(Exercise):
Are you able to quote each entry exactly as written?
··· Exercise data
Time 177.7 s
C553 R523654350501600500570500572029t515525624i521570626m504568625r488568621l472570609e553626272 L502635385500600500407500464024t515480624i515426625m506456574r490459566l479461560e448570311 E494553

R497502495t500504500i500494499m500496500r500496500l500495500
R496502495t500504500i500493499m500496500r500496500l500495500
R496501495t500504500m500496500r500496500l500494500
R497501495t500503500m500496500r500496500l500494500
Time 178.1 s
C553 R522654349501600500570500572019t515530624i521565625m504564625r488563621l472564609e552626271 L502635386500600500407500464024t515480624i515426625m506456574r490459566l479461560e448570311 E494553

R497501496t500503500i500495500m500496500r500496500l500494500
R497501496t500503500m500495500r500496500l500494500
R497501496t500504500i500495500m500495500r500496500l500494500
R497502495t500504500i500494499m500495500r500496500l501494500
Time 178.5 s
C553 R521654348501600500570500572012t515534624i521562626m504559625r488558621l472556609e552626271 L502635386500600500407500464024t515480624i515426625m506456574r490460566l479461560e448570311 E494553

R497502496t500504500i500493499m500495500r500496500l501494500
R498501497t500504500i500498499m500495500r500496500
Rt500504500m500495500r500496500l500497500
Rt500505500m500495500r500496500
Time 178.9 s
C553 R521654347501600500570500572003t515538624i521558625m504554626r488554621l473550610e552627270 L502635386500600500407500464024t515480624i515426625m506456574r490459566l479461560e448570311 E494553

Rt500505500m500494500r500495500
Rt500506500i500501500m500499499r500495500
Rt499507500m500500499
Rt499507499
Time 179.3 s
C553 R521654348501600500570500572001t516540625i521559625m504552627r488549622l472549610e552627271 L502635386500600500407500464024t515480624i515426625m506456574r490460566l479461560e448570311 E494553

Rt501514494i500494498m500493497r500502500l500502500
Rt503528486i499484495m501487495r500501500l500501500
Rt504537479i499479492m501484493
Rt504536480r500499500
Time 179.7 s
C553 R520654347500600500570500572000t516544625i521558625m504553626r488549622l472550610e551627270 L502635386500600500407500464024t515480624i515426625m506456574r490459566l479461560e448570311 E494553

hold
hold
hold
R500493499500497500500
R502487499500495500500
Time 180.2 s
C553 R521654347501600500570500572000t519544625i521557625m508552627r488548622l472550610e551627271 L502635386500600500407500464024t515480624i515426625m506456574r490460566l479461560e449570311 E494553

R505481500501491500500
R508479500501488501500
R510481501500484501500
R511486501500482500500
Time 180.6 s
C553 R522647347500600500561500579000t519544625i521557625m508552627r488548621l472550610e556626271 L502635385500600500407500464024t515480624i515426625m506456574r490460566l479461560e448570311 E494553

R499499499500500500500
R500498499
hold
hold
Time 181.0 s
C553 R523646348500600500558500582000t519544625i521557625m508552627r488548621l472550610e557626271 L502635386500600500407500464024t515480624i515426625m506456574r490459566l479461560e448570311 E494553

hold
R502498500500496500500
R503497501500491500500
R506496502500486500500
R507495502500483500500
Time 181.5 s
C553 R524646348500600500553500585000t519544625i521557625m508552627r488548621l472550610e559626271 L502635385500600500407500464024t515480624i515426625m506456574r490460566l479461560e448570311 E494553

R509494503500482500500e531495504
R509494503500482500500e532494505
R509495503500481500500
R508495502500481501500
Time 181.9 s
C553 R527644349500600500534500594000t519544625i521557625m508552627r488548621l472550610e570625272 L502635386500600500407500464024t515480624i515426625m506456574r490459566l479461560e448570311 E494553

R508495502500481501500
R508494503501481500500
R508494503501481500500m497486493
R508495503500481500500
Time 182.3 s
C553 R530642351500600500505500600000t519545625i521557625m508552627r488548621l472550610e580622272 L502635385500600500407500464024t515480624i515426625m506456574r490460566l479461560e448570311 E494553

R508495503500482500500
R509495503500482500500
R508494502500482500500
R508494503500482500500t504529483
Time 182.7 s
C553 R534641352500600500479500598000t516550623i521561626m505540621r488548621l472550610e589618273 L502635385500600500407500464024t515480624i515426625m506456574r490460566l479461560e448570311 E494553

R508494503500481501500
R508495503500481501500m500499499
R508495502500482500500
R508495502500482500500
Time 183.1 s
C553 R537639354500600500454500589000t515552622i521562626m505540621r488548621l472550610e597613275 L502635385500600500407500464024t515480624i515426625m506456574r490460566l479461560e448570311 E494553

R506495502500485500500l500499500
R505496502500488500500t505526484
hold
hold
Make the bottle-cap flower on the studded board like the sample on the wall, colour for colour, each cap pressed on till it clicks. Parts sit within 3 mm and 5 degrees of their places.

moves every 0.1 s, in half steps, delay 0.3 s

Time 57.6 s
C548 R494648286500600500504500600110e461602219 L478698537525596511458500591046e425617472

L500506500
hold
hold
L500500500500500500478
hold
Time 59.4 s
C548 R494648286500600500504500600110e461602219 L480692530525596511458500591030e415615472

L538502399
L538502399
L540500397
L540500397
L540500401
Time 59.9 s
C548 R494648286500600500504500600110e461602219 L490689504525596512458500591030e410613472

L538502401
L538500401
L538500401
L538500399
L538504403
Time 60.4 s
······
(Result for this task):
Time 177.7 s
C553 R523654350501600500570500572029t515525624i521570626m504568625r488568621l472570609e553626272 L502635385500600500407500464024t515480624i515426625m506456574r490459566l479461560e448570311 E494553

R497502495t500504500i500494499m500496500r500496500l500495500
R496502495t500504500i500493499m500496500r500496500l500495500
R496501495t500504500m500496500r500496500l500494500
R497501495t500503500m500496500r500496500l500494500
Time 178.1 s
C553 R522654349501600500570500572019t515530624i521565625m504564625r488563621l472564609e552626271 L502635386500600500407500464024t515480624i515426625m506456574r490459566l479461560e448570311 E494553

R497501496t500503500i500495500m500496500r500496500l500494500
R497501496t500503500m500495500r500496500l500494500
R497501496t500504500i500495500m500495500r500496500l500494500
R497502495t500504500i500494499m500495500r500496500l501494500
Time 178.5 s
C553 R521654348501600500570500572012t515534624i521562626m504559625r488558621l472556609e552626271 L502635386500600500407500464024t515480624i515426625m506456574r490460566l479461560e448570311 E494553

R497502496t500504500i500493499m500495500r500496500l501494500
R498501497t500504500i500498499m500495500r500496500
Rt500504500m500495500r500496500l500497500
Rt500505500m500495500r500496500
Time 178.9 s
C553 R521654347501600500570500572003t515538624i521558625m504554626r488554621l473550610e552627270 L502635386500600500407500464024t515480624i515426625m506456574r490459566l479461560e448570311 E494553

Rt500505500m500494500r500495500
Rt500506500i500501500m500499499r500495500
Rt499507500m500500499
Rt499507499
Time 179.3 s
C553 R521654348501600500570500572001t516540625i521559625m504552627r488549622l472549610e552627271 L502635386500600500407500464024t515480624i515426625m506456574r490460566l479461560e448570311 E494553

Rt501514494i500494498m500493497r500502500l500502500
Rt503528486i499484495m501487495r500501500l500501500
Rt504537479i499479492m501484493
Rt504536480r500499500
Time 179.7 s
C553 R520654347500600500570500572000t516544625i521558625m504553626r488549622l472550610e551627270 L502635386500600500407500464024t515480624i515426625m506456574r490459566l479461560e448570311 E494553

hold
hold
hold
R500493499500497500500
R502487499500495500500
Time 180.2 s
C553 R521654347501600500570500572000t519544625i521557625m508552627r488548622l472550610e551627271 L502635386500600500407500464024t515480624i515426625m506456574r490460566l479461560e449570311 E494553

R505481500501491500500
R508479500501488501500
R510481501500484501500
R511486501500482500500
Time 180.6 s
C553 R522647347500600500561500579000t519544625i521557625m508552627r488548621l472550610e556626271 L502635385500600500407500464024t515480624i515426625m506456574r490460566l479461560e448570311 E494553

R499499499500500500500
R500498499
hold
hold
Time 181.0 s
C553 R523646348500600500558500582000t519544625i521557625m508552627r488548621l472550610e557626271 L502635386500600500407500464024t515480624i515426625m506456574r490459566l479461560e448570311 E494553

hold
R502498500500496500500
R503497501500491500500
R506496502500486500500
R507495502500483500500
Time 181.5 s
C553 R524646348500600500553500585000t519544625i521557625m508552627r488548621l472550610e559626271 L502635385500600500407500464024t515480624i515426625m506456574r490460566l479461560e448570311 E494553

R509494503500482500500e531495504
R509494503500482500500e532494505
R509495503500481500500
R508495502500481501500
Time 181.9 s
C553 R527644349500600500534500594000t519544625i521557625m508552627r488548621l472550610e570625272 L502635386500600500407500464024t515480624i515426625m506456574r490459566l479461560e448570311 E494553

R508495502500481501500
R508494503501481500500
R508494503501481500500m497486493
R508495503500481500500
Time 182.3 s
C553 R530642351500600500505500600000t519545625i521557625m508552627r488548621l472550610e580622272 L502635385500600500407500464024t515480624i515426625m506456574r490460566l479461560e448570311 E494553

R508495503500482500500
R509495503500482500500
R508494502500482500500
R508494503500482500500t504529483
Time 182.7 s
C553 R534641352500600500479500598000t516550623i521561626m505540621r488548621l472550610e589618273 L502635385500600500407500464024t515480624i515426625m506456574r490460566l479461560e448570311 E494553

R508494503500481501500
R508495503500481501500m500499499
R508495502500482500500
R508495502500482500500
Time 183.1 s
C553 R537639354500600500454500589000t515552622i521562626m505540621r488548621l472550610e597613275 L502635385500600500407500464024t515480624i515426625m506456574r490460566l479461560e448570311 E494553

R506495502500485500500l500499500
R505496502500488500500t505526484
hold
hold
Make the bottle-cap flower on the studded board like the sample on the wall, colour for colour, each cap pressed on till it clicks. Parts sit within 3 mm and 5 degrees of their places.

moves every 0.1 s, in half steps, delay 0.3 s

Time 57.6 s
C548 R494648286500600500504500600110e461602219 L478698537525596511458500591046e425617472

L500506500
hold
hold
L500500500500500500478
hold
Time 59.4 s
C548 R494648286500600500504500600110e461602219 L480692530525596511458500591030e415615472

L538502399
L538502399
L540500397
L540500397
L540500401
Time 59.9 s
C548 R494648286500600500504500600110e461602219 L490689504525596512458500591030e410613472

L538502401
L538500401
L538500401
L538500399
L538504403
Time 60.4 s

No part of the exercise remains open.